Heilungschancen bei Leukämie in allen Altersgruppen verbessern

Donnerstag, 04. November 2021

Deutsche Forschungsgemeinschaft fördert neue Klinische Forschungsgruppe „CATCH ALL“ an CAU und UKSH zur Verbesserung von Therapieoptionen bei Akuter Lymphoblastischer Leukämie

Großer Erfolg für die Krebsforschenden am Universitätsklinikum Schleswig-Holstein (UKSH), Campus Kiel, und der Medizinischen Fakultät der Christian-Albrechts-Universität zu Kiel (CAU): Klinikerinnen, Kliniker und Forschende um Professorin Claudia Baldus aus der Hämatologie und Onkologie und Professor Denis Schewe ehemals in der Pädiatrischen Hämatologie und Onkologie haben die Klinische Forschungsgruppe (KFO) „CATCH ALL – Heilungsperspektive für alle Erwachsenen und Kinder mit Akuter Lymphoblastischer Leukämie (ALL)“ eingeworben.
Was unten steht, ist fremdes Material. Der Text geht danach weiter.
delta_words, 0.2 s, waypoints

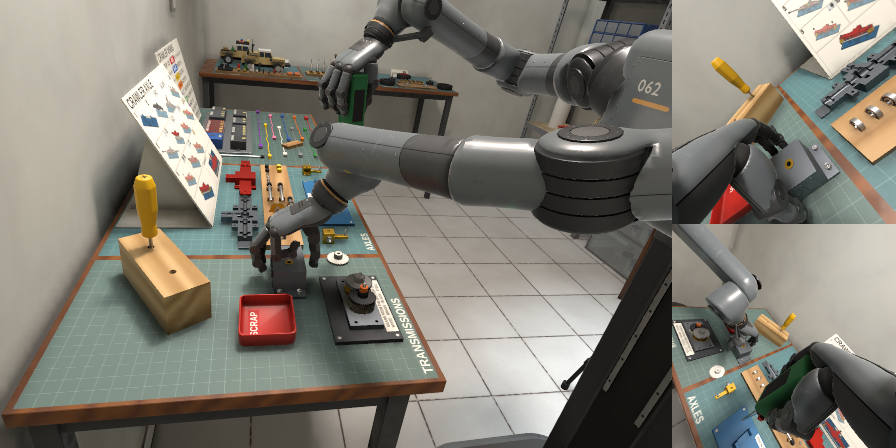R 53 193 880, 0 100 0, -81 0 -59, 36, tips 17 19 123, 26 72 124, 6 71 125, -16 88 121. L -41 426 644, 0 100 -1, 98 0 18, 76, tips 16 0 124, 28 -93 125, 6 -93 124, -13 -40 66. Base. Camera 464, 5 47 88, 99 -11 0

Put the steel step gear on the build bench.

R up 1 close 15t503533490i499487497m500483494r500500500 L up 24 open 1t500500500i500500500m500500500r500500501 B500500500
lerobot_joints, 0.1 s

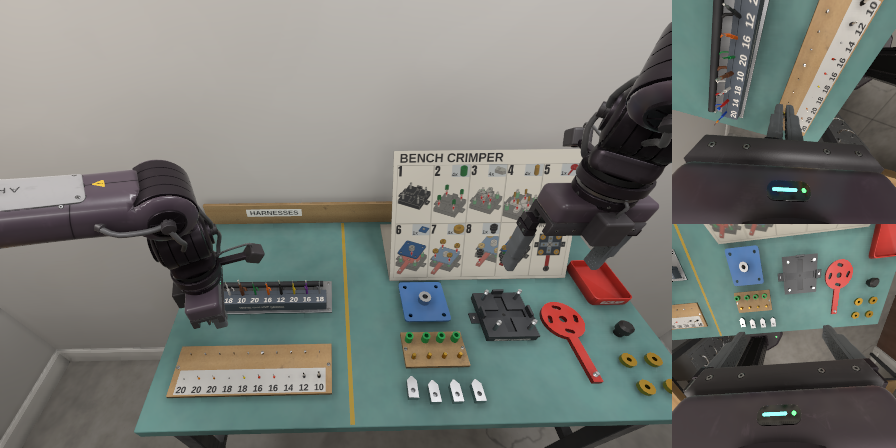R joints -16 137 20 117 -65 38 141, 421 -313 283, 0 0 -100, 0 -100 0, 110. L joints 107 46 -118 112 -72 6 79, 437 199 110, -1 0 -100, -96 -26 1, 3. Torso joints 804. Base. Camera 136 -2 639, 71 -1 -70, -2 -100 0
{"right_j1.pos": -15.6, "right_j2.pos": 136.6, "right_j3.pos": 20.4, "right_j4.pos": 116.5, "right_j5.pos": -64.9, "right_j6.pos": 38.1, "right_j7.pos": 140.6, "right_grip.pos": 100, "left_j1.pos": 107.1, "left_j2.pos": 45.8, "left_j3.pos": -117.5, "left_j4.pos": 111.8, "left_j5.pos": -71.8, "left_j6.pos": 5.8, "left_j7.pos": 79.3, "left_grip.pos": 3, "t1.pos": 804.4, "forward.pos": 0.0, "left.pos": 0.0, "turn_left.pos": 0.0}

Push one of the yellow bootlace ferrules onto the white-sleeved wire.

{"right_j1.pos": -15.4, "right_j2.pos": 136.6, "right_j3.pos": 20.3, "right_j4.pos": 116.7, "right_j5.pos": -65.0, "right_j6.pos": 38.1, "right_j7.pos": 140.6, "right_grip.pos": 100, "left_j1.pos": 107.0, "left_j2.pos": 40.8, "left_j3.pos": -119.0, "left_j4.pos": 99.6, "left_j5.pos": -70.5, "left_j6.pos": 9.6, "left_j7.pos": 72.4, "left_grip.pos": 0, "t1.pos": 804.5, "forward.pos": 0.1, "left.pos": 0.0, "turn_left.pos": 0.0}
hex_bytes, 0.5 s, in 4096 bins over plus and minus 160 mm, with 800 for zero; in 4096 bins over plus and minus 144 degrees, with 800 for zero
Die Deutsche Forschungsgemeinschaft (DFG) fördert das Projekt ab dem kommenden Jahr zur Erforschung und Entwicklung maßgeschneiderter Therapieoptionen bei dieser Form des Blutkrebses mit rund 5 Millionen Euro. Für zunächst vier Jahre werden die 15 am Projekt beteiligten Wissenschaftlerinnen und Wissenschaftler gemeinsam mit Ärztinnen und Ärzten daran arbeiten, vielversprechende Ansätze aus der Immuntherapie in eine erfolgreiche klinische Anwendung zu überführen. Das übergeordnete Ziel des Projektes ist, neuartige und insbesondere altersübergreifende Therapieformen zu entwickeln und damit für alle Betroffenen die Heilungs- und Überlebenschancen deutlich zu verbessern.
 

Blutkrebs betrifft jedes Lebensalter

Eine der häufigsten Krebserkrankungen bei Kindern ist die ALL, die meist im Alter von zwei bis fünf Jahren auftritt. Auch Erwachsene jeden Lebensalters erkranken an dieser Form der Leukämie. Sie geht von bösartig entarteten Vorläuferzellen bestimmter weißer Blutkörperchen aus und verursacht eine schnell fortschreitende Verminderung der Knochenmarksfunktion und damit eine gestörte Blutbildung. Unbehandelt kann sie innerhalb kurzer Zeit zum Tod führen. Die häufigste Form dieses Blutkrebses ist die sogenannte B-Vorläufer-ALL (BCP-ALL), rund 80 Prozent der Fälle oder etwa 600 Kinder beziehungsweise 500 Erwachsene werden in Deutschland jährlich neu mit dieser Krebsart diagnostiziert.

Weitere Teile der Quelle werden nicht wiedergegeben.